Turkey’s exporters hit by eurozone slump

Store owner Kurtulus Birgoren
Image caption Kurtulus Birgoren is now focusing on Japan instead of Europe

Turkish exporters have seen trade with eurozone countries slump since the start of the financial crisis. Now, in order to survive, they are targeting new customers in the Middle East, North Africa and right around the globe.

In the trendy Kadikoy district on Istanbul's Asian shore, store owner Kurtulus Birgoren is facing big losses on his export business. His firm, Pislick, designs and manufactures its own brand of urban streetwear, selling to fashion-conscious youngsters across the eurozone.

Until 2008, sales of its caps, T-shirts and trainers to shops in Scandinavia, Spain and Germany accounted for 45% of the firm's turnover. Now, Mr Birgoren says, it is only 25% and orders are still falling.

"We are trying to develop new stuff for European customers. We will change our production costs, we will try our best to make it up again," he says. However, Pislick is now pinning its hopes on a new franchise in Japan, where the firm can profit on the relative weakness of the yen.

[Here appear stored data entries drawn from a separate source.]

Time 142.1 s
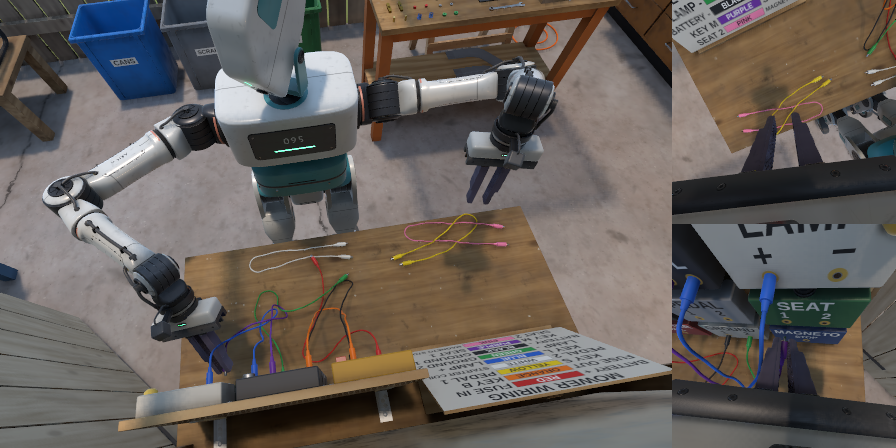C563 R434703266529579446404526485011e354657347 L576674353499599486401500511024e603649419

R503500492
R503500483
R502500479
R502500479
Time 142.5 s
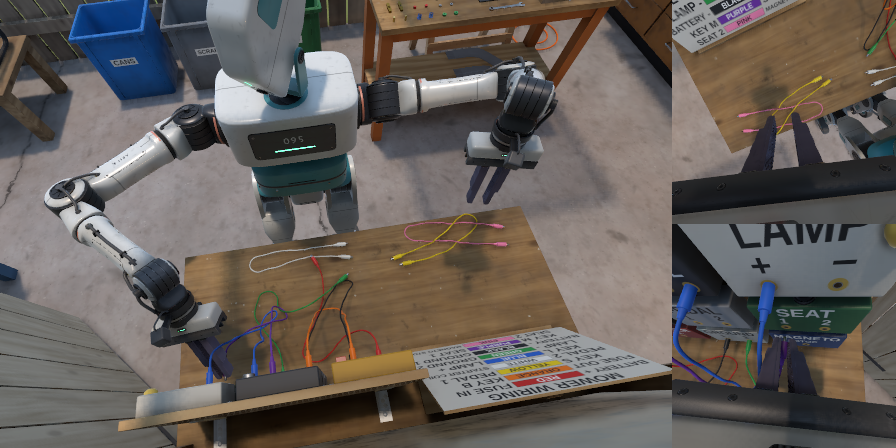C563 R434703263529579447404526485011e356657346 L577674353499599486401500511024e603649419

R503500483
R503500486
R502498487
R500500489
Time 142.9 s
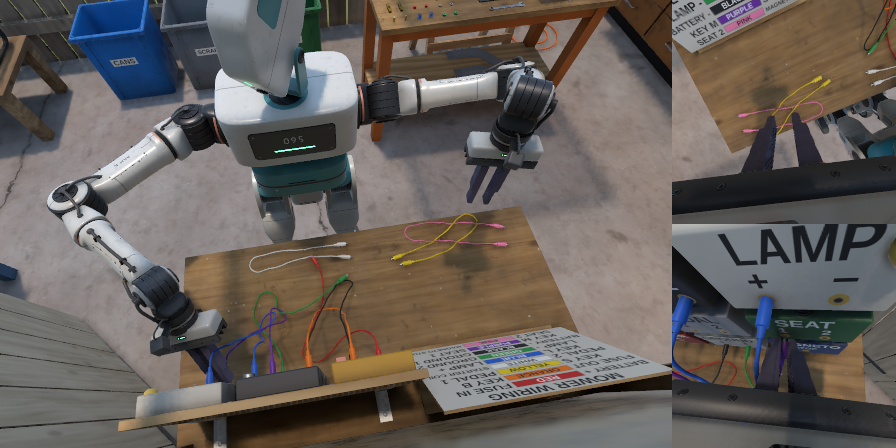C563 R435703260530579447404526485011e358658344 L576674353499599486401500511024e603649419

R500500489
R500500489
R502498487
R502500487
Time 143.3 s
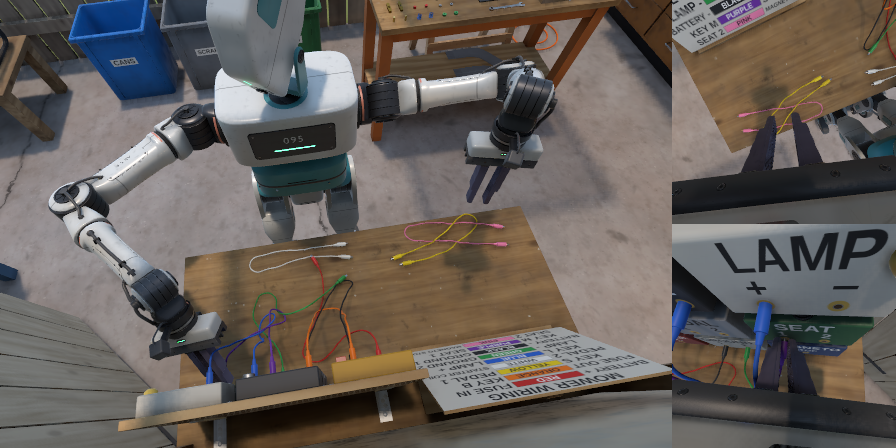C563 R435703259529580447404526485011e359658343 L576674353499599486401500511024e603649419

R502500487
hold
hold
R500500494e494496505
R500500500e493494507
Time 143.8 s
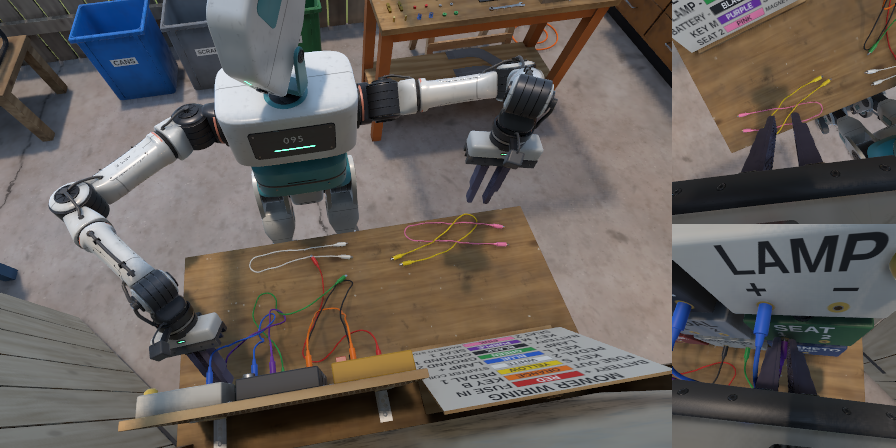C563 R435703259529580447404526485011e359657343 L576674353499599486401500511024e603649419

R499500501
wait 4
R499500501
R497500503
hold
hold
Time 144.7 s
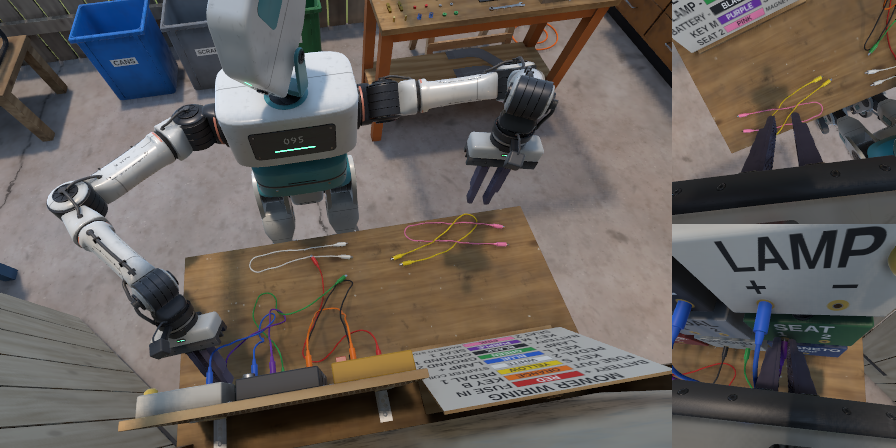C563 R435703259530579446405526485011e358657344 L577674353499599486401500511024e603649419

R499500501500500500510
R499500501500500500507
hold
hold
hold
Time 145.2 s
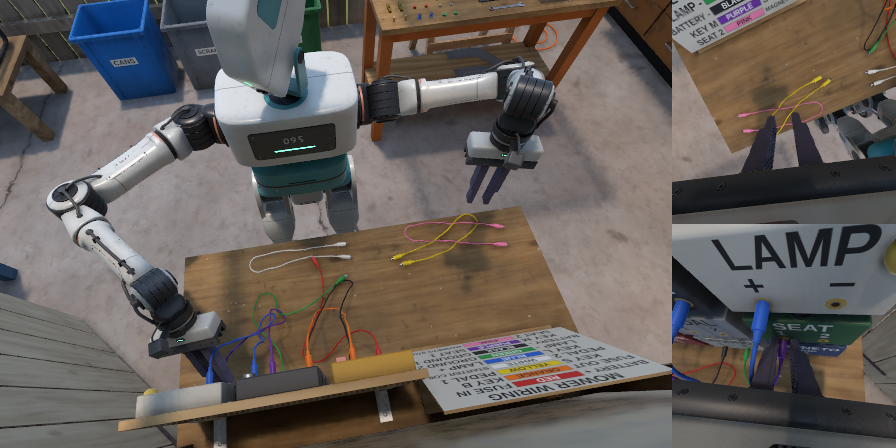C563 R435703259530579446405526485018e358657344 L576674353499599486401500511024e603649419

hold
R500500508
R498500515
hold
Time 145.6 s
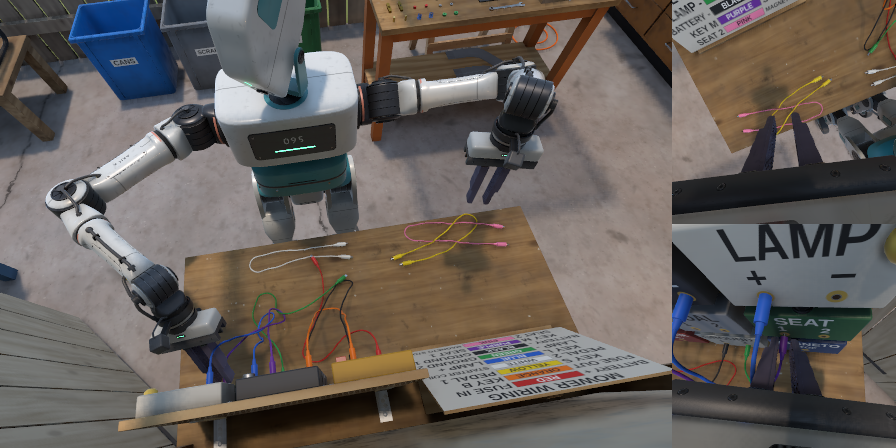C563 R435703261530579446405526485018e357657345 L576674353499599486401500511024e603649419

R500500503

"Their economy is very good. If we change our prices to Japanese money, it will be very cheap for Japanese customers. If we can have time, we will go there and find some partners in Japan," he explains.

Image caption Oguzhan Tarakcioglu's haulage trucks aren't as busy as they used to be

Across the city, Oguzhan Tarakcioglu surveys the bays of empty haulage trucks at logistics firm Me-Tol International.

Mr Tarakcioglu's firm runs a fleet of 100 lorries, transporting Turkish goods to customers as far afield as Finland and the Baltic states. The past few years have seen orders to its traditional core markets in Germany and the Netherlands drain away.

"Services are smaller," he says. "Everybody is trying to decrease their prices. Oil prices are higher and road taxes are higher - and there are fewer loads too. So it looks like [we are] wasting time.

"We used to give customers 30 to 40 days' payment terms, but now it is up to three or four months to get paid. And sometimes we don't even get the money," he says.

Like many Turkish firms at the sharp end of the export industry, Me-Tol International Logistics is now refocusing on new destinations.

So what is Mr Tarakcioglu's most profitable market now? "We can say it is Belarus," he replies. "It is a non-eurozone country. It is quite stable for us."

Contagion spreads

Until recently, Turkey had emerged as one of the strongest survivors of the global financial meltdown. Now the problems in the eurozone are being felt here, too.

In 2011, GDP rose to more than 8%, but by last year, that breakneck growth had slowed to just over 2%. In April, blaming what it called "ongoing uncertainties regarding the global economy", the Turkish Central Bank surprised analysts by cutting interest rates by 50 basis points (half of one percentage point).

Image caption Economist Nilufer Sezgin expects Turkish interest rates to come down

Nilufer Sezgin, chief economist at Turkey's Erste Securities, says another rate cut is almost certain.

"We expect another 25 basis points in May," she told Business Daily. "In the current global growth environment, although Turkey manages to diversify its exports towards other regions like the Middle East and North Africa from Europe for instance, the [outlook] is still weak."

Meanwhile, at Me-Tol International, Oguzhan Tarakcioglu is concentrating on what he believes will be Turkey's next biggest export market.

"It is Africa," he says firmly. "North Africa, South Africa, everywhere in the African continent.

"You get paid in cash, you get your money when you deliver the goods, there is no problem with the payments, no delay. But in the eurozone we built our business on a trust base and now it is very hard to trust anyone in the eurozone."